Merge branch 'develop' of github.com:ethereum/go-ethereum into develop

5 files changed, 223 insertions, 42 deletions

diff --git a/p2p/handshake.go b/p2p/handshake.go
index 8e611cfd5..4cdcee6d4 100644
--- a/p2p/handshake.go
+++ b/p2p/handshake.go
@@ -65,26 +65,26 @@ type protoHandshake struct {
 	ID         discover.NodeID
 }
 
-// setupConn starts a protocol session on the given connection.
-// It runs the encryption handshake and the protocol handshake.
-// If dial is non-nil, the connection the local node is the initiator.

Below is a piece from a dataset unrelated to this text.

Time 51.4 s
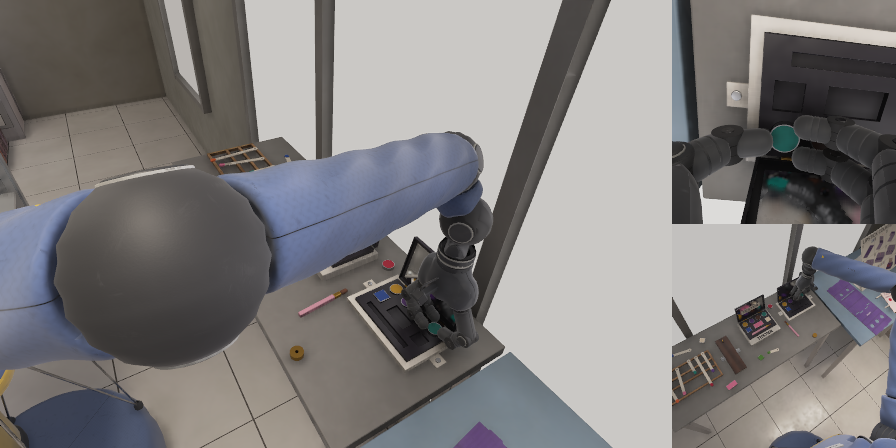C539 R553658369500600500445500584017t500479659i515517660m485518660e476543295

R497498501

-// If atcap is true, the connection will be disconnected with DiscTooManyPeers
-// after the key exchange.
-func setupConn(fd net.Conn, prv *ecdsa.PrivateKey, our *protoHandshake, dial *discover.Node, atcap bool, trusted map[discover.NodeID]bool) (*conn, error) {
+// setupConn starts a protocol session on the given connection. It
+// runs the encryption handshake and the protocol handshake. If dial
+// is non-nil, the connection the local node is the initiator. If
+// keepconn returns false, the connection will be disconnected with
+// DiscTooManyPeers after the key exchange.
+func setupConn(fd net.Conn, prv *ecdsa.PrivateKey, our *protoHandshake, dial *discover.Node, keepconn func(discover.NodeID) bool) (*conn, error) {
 	if dial == nil {
-		return setupInboundConn(fd, prv, our, atcap, trusted)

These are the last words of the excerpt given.